As we seek to recover from the greatest public health crisis in a generation, terrorism continues to rear its cowardly face: in Reading a month ago (the fourth UK terrorist incident since November), in London and Leicester – which saw a wave of arrests by counter-terrorism officials recently – and in the face of Shamima Begum, the jihadi bride now desperate to return to the country whose demise she supported. It is deeply unfair that my former colleagues in the UK intelligence and counter-terrorism community continue to come in for criticism. Let me explain why.
Firstly, let’s look at the numbers. The security services are actively monitoring 3,000 volatile terrorist suspects at any one time. There are 40,000 extremist sympathisers on MI5’s watch list, and 25 terror plots have been broken up by the security services in the past three years (that we know of). To surveil an individual on a 24/7 basis requires 10-12 officers, so to monitor 3,000 of the most dangerous individuals requires a huge amount of resource.
Therefore difficult decisions have to be made about who to follow and who to ‘release’, and that process is rarely clear cut. As Sir Mark Rowley, the Met’s former assistant commissioner for specialist operations has said, “in that 40,000 are lots of volatile people who dip in and out of interests in extreme ideology”. But all of this rather misses the point. It’s like placing a bucket below a leaking roof, and the Met only have so many buckets. We need to fix the roof and that means tackling the root causes of extremism – a battle that has been made much harder by Covid.
Extremists thrive in times of crisis, and the pandemic has sadly offered them an extraordinary opportunity to pollute the minds of the most vulnerable in society – the very group who dip in and out of extreme ideology – and who are likely to be hardest hit in the recession to come.
Terrorist groups such as the Islamic State have styled this an “Islamised pandemic” and used it in their information warfare to intensify criticism of the West. Salafist preachers have used the pandemic in a similar way. In New York, a representative of the Muslim Brotherhood called for the deliberate infection of the Egyptian authorities, and a long list of Islamist groups have stressed that Covid-19 was probably some kind of divine retribution.
So what can we do? Firstly, we need to stop extremists from exploiting gaps in existing laws to push their agendas. The rise in anti-Semitism in UK is a perfect example of how hateful extremism can grow relatively unchallenged.
The UK also desperately needs a new counter-extremism strategy. The last was published five years ago and the enemy has evolved. Hateful extremists feed on community tensions. We know that the number of participants in the government’s Prevent programme has fallen by half. Counter-extremism measures need to reflect a detailed understanding of how extremism manifests itself locally and, unlike partners on the European continent, that is missing in the UK.

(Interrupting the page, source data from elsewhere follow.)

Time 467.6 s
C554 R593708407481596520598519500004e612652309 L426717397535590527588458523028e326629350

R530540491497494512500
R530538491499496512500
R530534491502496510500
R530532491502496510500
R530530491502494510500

For example, across Europe, law enforcement agencies have warned about the consequences of funding of religious and educational institutions by charities from the Middle East who are often influenced and guided by their countries’ governments.
‘The one who pays decides’ is often heard in these circles, and we have seen a worrying rise in financial support from countries like Qatar and Turkey. In Germany, it is well documented that a large number of Turkish mosques are supported by Diyanat, Turkey’s directorate for religious affairs and there are examples of mosque leaders reporting on political enemies of President Erdogan to the Turkish Embassy. In France, the Government has adopted an Al Capone strategy – targeting members for low-level offences – to dismantle groups like the Institut Européen Des Sciences Humaines, which it alleges acts as a recruitment and training organisation for the Muslim Brotherhood. These are not easy choices but behaviour that undermines the authority of nation states simply must be challenged.
In the Netherlands a parliamentary commission is looking at developing a transparency law that would make it mandatory to declare where the money for religious institutions is coming from. There are indications that the Dutch government wants to take it a step further and ban foreign funding of religious institutions all together. Policymakers should take a bold step and finally cut the ties to foreign-controlled entities.
Finally, we need to see greater digital provision of de-radicalisation services. As lockdown is eased, there are thousands of volatile individuals whose life opportunities will be reduced by a wave of job losses, and whose hatred of the West will have been hardened.
These steps will all help with the fight against extremism. In the meantime, I urge my friends in the UK to give the intelligence community a break; they’ve been working in overdrive to stop the leaks as the roof collapses above them.